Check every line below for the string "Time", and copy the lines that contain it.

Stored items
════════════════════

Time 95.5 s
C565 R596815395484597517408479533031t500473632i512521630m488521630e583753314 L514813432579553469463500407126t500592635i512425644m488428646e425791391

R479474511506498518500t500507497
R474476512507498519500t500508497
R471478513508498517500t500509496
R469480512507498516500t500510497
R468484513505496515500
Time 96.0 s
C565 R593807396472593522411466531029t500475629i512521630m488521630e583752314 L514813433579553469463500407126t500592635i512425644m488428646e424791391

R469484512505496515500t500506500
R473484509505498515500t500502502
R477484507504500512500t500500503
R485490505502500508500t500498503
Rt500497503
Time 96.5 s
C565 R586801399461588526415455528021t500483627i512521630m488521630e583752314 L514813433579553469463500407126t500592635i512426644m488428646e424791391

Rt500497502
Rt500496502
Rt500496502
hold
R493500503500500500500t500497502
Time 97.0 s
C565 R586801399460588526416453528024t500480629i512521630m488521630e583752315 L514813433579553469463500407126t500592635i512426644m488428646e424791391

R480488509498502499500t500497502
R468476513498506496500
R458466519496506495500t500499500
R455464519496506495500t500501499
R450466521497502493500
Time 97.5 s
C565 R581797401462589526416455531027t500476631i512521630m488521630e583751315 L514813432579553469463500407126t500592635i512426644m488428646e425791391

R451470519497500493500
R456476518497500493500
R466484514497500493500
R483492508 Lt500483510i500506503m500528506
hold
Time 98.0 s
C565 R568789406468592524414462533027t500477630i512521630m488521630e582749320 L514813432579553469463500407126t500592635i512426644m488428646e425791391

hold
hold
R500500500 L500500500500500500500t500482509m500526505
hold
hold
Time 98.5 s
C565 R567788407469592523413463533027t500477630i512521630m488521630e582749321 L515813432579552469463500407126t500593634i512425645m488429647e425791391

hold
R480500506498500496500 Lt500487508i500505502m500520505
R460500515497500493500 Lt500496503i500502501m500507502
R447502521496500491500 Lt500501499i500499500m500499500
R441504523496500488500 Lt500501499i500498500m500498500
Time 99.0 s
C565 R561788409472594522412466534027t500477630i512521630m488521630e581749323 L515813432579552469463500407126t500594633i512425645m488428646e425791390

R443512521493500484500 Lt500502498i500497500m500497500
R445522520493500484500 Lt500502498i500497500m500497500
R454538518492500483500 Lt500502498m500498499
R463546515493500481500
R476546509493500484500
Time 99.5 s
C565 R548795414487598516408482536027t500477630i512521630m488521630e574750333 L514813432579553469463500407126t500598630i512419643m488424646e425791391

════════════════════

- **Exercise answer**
Time 95.5 s
Time 96.0 s
Time 96.5 s
Time 97.0 s
Time 97.5 s
Time 98.0 s
Time 98.5 s
Time 99.0 s
Time 99.5 s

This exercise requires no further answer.